I will go in reverse from how the paper presents the approach. Finally, we decode the sparse code of a query data. Given a "label matrix" $$\MC$$ of size $$N_c \times N$$ --- where the $$i$$th column denotes which of $$N_c$$ tags are relevant to the $$i$$th training data --- and a solution vector $$\alpha_t$$ from a query data, we find the rows of $$\MC\alpha_t$$ with the largest values. (This is never defined in the paper.) Since each row of $$\MC$$ is associated with one tag, we thereby select those tags relevant to the query.

Penultimately, we produce a sparse code for a query $$\MP\vx_t$$. To do this we find the solution vector $$\alpha_t$$ by solving $$\alpha_l = \arg\min_\alpha \lambda\|\alpha\|_1 + \frac{1}{2}\|\MP\vx_t - [\MP\MX | \MI]\alpha\|_2^2$$ where $$\MX = [\vx_1, \vx_2, \ldots, \vx_N]$$ is the $$N$$ training data, and $$\MP$$ is a projection. ($$\lambda$$ is not defined in the paper.) (Note that $$\alpha_l$$ is long, so we assume we chop off the end so only $$N_c$$ rows remain.)

Antepenultimately, we set $$\MP = \MI$$, or form the projection $$\MP$$ (Wang et al. refer to this as "multilabel linear embedding") by selecting from the eigenvectors of $$\MX\left[\MD - \MW_1 + \frac{\beta}{2}(\MI-\MW_2)^T(\MI-\MW_2)\right]\MX^T$$ where $$[\MD]_{ii} := \ve_i^T\MW_1\mathbf{1} - [\MW_1]_{ii}$$, $$\MW_1$$ and $$\MW_2$$ are "semantic graphs", and $$\beta = 0.1$$ in the paper. Each column of $$\MP^T$$ is an eigenvector of the above matrix, and we keep however many we want to keep. (For the data in the paper, this goes from a space of 40,960, to 1000-2000.)

Preantepenultimately, we create the semantic graphs of the training data in the following way. First, we create the label matrix $$\MC$$ from the train data. The $$i$$th column is non-zero only in the rows associated with the tags of the $$i$$th training vector. Then, all columns of $$\MC$$ are made unit norm. Define $$[\MW_1]_{ij} = 1$$ if $$\vc_i = \vc_j$$, and zero otherwise. Thus, $$\MW_1$$ specify which training data share the same set of tags. Second, the $$i$$th column of matrix $$\MW_2$$ is created in the following way.

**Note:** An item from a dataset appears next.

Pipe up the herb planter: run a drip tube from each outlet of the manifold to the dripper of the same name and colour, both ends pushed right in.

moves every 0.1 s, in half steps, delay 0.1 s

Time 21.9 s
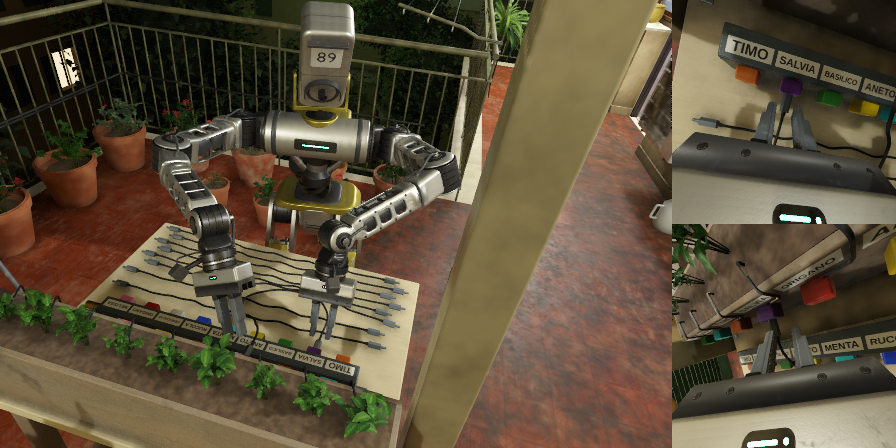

Remove the $$i$$th column of $$\MC$$ to create $$\MC'$$. Find a sparse representation of the $$i$$th column of $$\MC$$ by solving $$\beta_i = \arg\min_\beta \lambda\|\beta\|_1 + \frac{1}{2}\|\vc_i - [\MC' | \MI]\beta\|_2^2.$$ For $$1 \le j \le i-1$$, set $$[\MW_2]_{ij} = \beta_j$$; and for $$i+1 \le j \le N$$, set $$[\MW_2]_{ij} = \beta_{j-1}$$. ($$\lambda$$ here is not defined in the paper.\) $$\MW_1$$ and $$\MW_2$$ thus attempt to embody how the training data are related in a tag space, or semantically, rather than in the feature space. And so begins the procedure for multi-label sparse coding.

A variant of this approach was adopted for automatic tagging of music signals in, Y. Panagakis, C. Kotropoulos, and G. R. Arce, "Sparse multi-label linear embedding nonnegative tensor factorization for automatic music tagging," in Proc. EUSIPCO, (Aalborg, Denmark), pp. 492-496, Aug. 2010. Instead of posing the sparse representation problems above as a Lagrangian, they are posed as minimization subject to equality constraints. Furthermore, tensors are used rather than supervectors of features.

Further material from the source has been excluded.